What's the best way to spark a child's passion for reading?
Is it by drilling first-graders in the relationship between spoken sounds and the ABCs they see posted on classrooms walls?Is it by challenging them to recognize words as they look through children's books?
Until recently, only the most traditional educators advocated the use of phonics - a 100-year-old system of teaching children to match sounds to the alphabet.
For most of this century, classroom teachers and academics have put their faith in a variety of other methods - from the 1960s' "look-say" word recognition system featuring Sally, Dick and Jane books to the 1980s' literature-based "whole language."
But phonics has some surprising new converts these days.
National Institutes of Health investigator Reid Lyon is among a growing group of researchers who say phonics would solve the problems of the estimated 50 percent of American kids who do not naturally look at storybooks and figure out the words.
Lyon's 1990s research shows that half of children need formal phonics instruction to become good readers - and that's probably why so many American kids struggle with basic reading, writing and spelling.
Other born-again phonics supporters include first-grade teacher Jamie Klein. She's one of a number of classroom teachers who didn't learn to teach phonics in college but are training to do so now.
"I didn't specifically learn to teach phonics in college - it was just thrown into a discussion about a variety of teaching methods," said Klein, who graduated from Northern Arizona University six years ago with a bachelor's degree in education.
Earlier, this year, pupils at her school, Cesar Chavez Community in south Phoenix, ranked at the bottom of the nation - the 14th percentile - on the Word Study Skills Test. The standardized test shows how well third-graders know their sounds and letters.
Arizona ranked in the 39th percentile, a score that Kelly Powell, research and evaluation director for the Arizona Department of Education, calls "extraordinarily low."
Last summer, Klein and two other Cesar Chavez teachers trained to use a phonics program called Action Reading. It teaches kids sounds, letters and words through picture cards, songs, coloring sheets and games. The one-time cost per class for materials is $1,600.
"With the system I used before, I never knew whether kids were actually reading words in books or had just memorized them" when adults read the books aloud, Klein said.
"With this method, kids learn how to break words down into sounds, and they learn to sound out new words without help from a teacher."
Now, Klein has a class of exuberant readers like Jennifer Cordoza who rush through their drills and worksheets then visit a small library in the corner of the classroom.
"I read a lot," said the bilingual 6-year-old, who speaks Spanish at home and owns two storybooks.
"I've read 10 - no, maybe 100 - books: `Go Dog Go,' `Ten Apples on Top,' `Green Eggs and Ham,' " Jennifer said.
"I got a certificate for a free pizza for reading lots of books."
Cesar Chavez principal Pablo Curiel says the real measure of whether Action Reading is working will be future standardized test scores.
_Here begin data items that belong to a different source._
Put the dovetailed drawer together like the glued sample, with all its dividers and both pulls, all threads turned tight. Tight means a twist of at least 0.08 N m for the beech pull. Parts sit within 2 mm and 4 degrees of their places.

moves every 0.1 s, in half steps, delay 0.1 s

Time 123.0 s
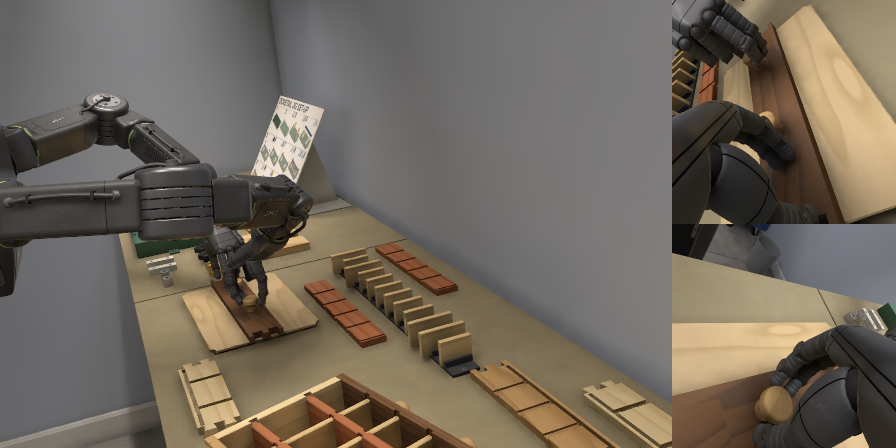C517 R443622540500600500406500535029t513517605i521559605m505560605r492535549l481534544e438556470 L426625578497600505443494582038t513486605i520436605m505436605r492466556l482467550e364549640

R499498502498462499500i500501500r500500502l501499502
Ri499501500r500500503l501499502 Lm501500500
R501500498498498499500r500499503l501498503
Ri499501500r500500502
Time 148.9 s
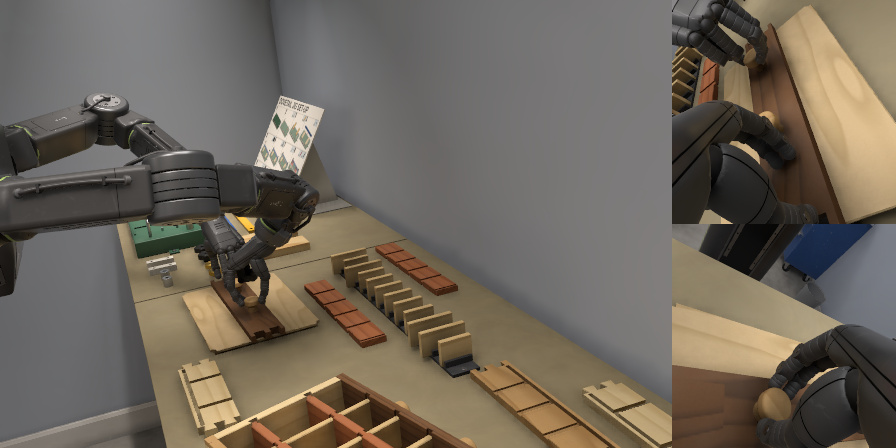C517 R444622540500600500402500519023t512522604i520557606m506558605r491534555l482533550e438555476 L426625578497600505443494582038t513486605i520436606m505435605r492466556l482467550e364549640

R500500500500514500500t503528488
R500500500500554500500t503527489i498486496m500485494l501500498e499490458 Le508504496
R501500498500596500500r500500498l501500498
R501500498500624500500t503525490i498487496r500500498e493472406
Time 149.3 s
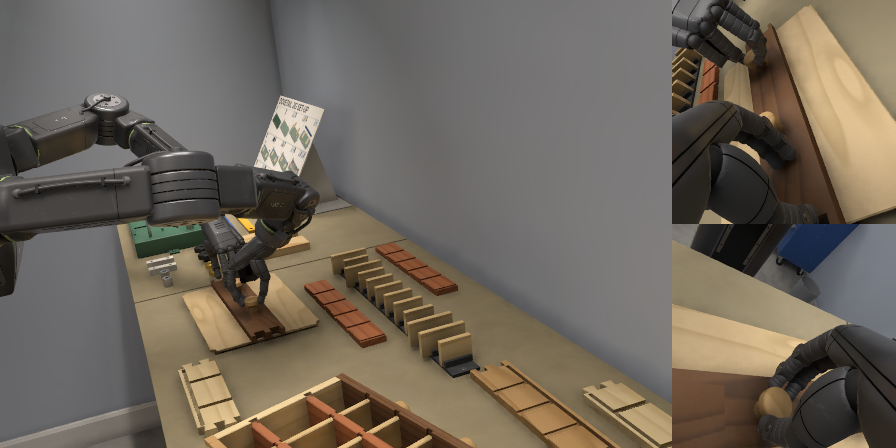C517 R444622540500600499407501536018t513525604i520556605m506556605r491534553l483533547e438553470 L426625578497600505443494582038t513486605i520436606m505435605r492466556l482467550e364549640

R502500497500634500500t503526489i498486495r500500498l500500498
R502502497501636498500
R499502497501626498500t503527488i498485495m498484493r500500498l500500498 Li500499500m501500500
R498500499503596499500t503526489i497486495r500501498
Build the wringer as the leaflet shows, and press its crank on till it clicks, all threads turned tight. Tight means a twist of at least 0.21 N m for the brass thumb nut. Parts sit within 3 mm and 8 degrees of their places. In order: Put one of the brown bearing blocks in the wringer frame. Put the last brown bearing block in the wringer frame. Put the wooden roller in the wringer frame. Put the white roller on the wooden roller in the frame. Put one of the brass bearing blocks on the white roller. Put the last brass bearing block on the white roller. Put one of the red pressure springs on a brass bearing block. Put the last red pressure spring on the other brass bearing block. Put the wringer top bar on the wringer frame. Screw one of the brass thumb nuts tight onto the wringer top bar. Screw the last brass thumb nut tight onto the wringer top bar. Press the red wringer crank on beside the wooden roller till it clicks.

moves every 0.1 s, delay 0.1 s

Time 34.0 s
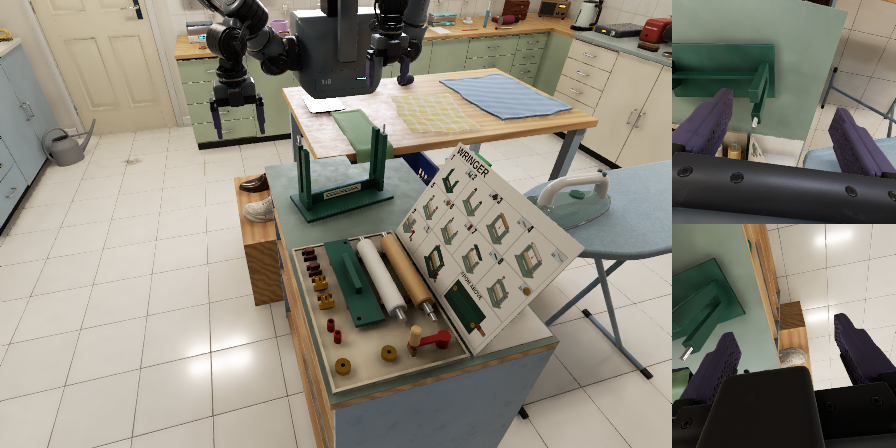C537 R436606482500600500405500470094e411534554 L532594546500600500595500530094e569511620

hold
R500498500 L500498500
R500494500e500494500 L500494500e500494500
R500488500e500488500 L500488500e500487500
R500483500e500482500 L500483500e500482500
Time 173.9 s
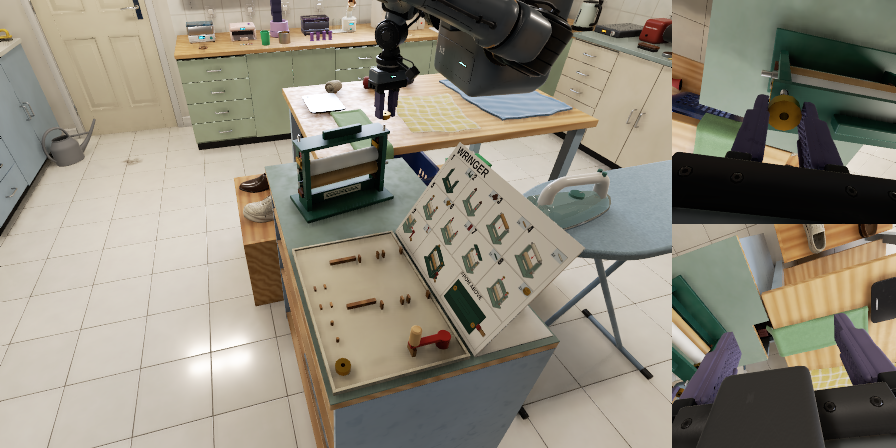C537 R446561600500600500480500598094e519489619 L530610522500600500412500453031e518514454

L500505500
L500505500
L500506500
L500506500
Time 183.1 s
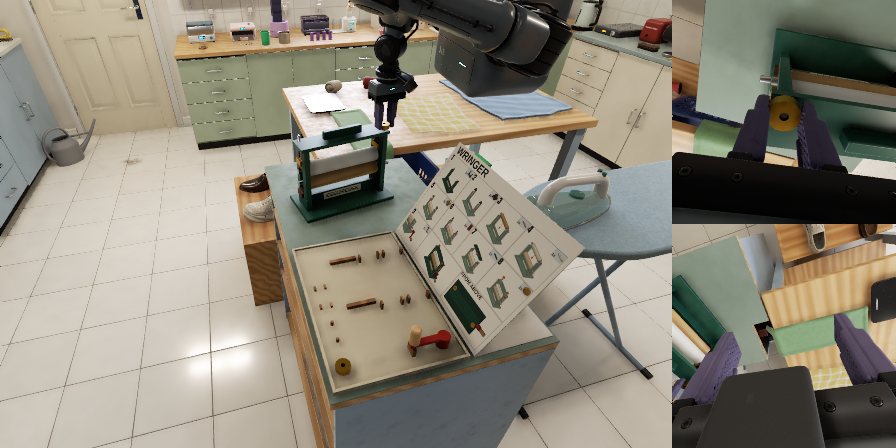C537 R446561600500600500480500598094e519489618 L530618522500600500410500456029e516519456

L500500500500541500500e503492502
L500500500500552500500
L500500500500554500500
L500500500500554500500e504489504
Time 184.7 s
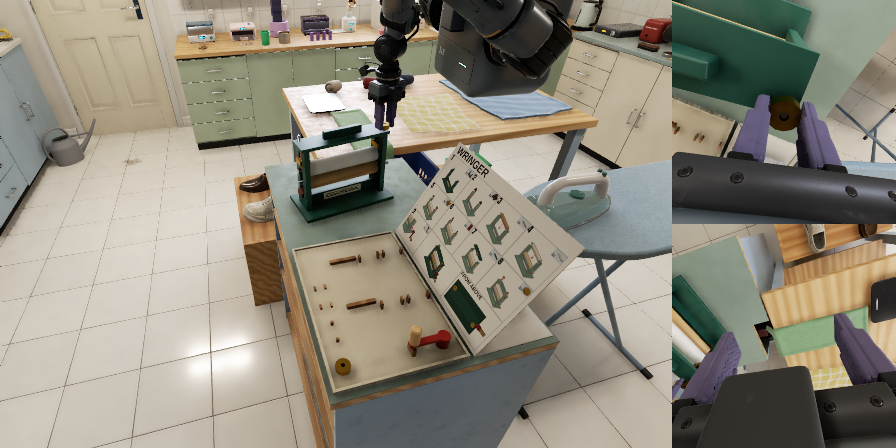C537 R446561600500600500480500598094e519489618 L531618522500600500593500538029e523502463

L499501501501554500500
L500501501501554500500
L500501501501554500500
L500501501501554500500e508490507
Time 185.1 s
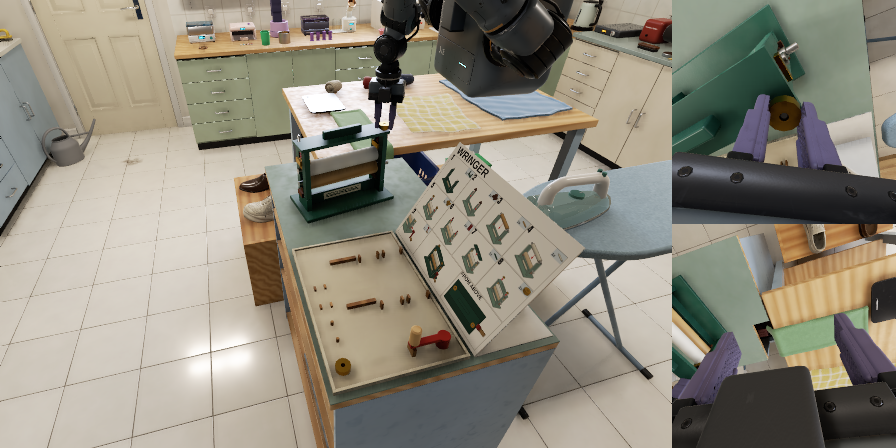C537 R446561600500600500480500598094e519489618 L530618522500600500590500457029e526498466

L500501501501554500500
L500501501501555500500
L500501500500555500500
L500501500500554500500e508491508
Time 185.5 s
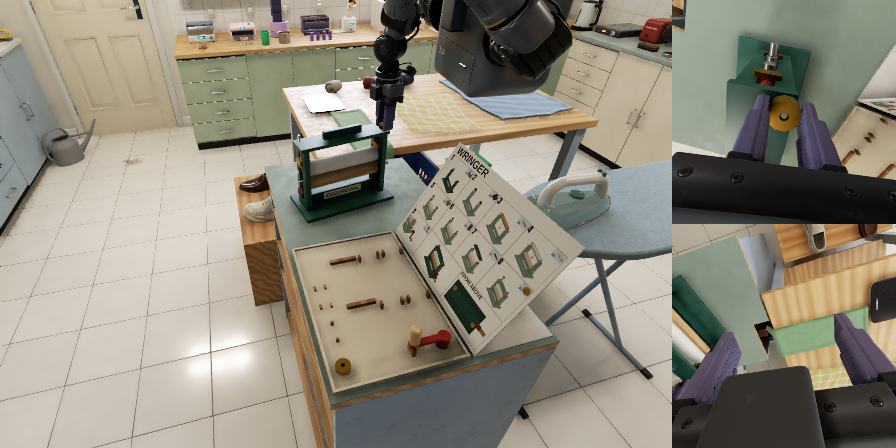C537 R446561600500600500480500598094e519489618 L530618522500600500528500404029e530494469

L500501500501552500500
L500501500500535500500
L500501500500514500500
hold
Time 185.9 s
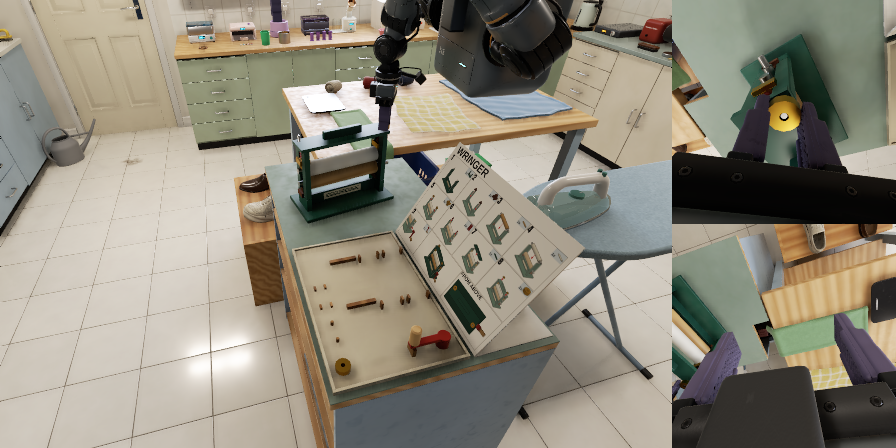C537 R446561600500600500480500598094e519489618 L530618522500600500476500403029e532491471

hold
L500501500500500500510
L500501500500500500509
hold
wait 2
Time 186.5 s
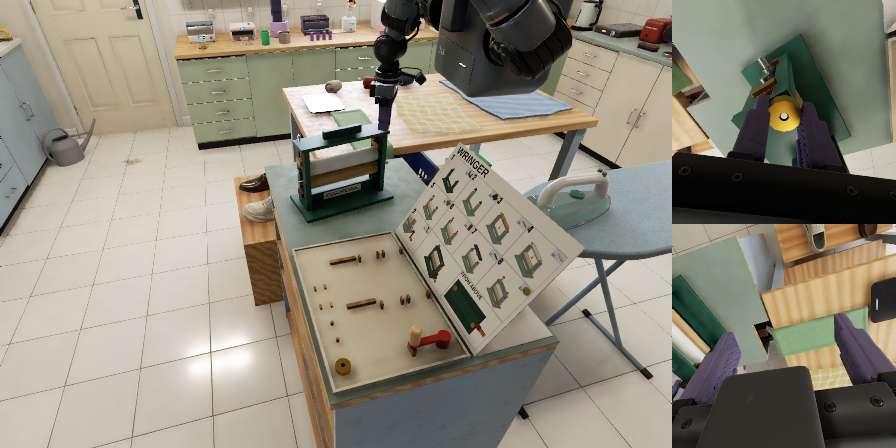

But he noted that he is pleased with the results he has seen so far.
Research by National Institutes of Health's Lyon indicates that 50 percent of kids may be born with a natural ability to match sounds and letters. They quickly get the knack of reading without phonics.
But everyone else struggles to "crack the code" of letter and sound relationships without formal instruction. Some, Lyon says, never read at all without help.
"Research shows that if you first give kids the tools to crack the code - that the sounds `aah, buh, kuh' relate to the letters A, B and C - they will then have the tools to read anything," said Jeanie Eller. The Cave Creek educator trained the Cesar Chavez teachers to use Action Reading.
Armed with research that supports the use of phonics, two Arizona legislators plan to introduce bills in early 1998 that would require both public elementary schools and Arizona universities to teach phonics to kids and aspiring teachers.
States that have enacted similar legislation include California, Ohio, Texas, Georgia, Wisconsin, Oregon, Washington and North Carolina.
"It's criminal that schools have kids in programs that don't teach them how to read," said one bill sponsor, Rep. Karen Johnson, a Mesa Republican.
"Parents keep coming to me and saying `Why can't my child read? He's in fourth grade.' "
Critics of the legislation include Arizona professors and some teachers who are staunch advocates of the whole language literature approach to reading.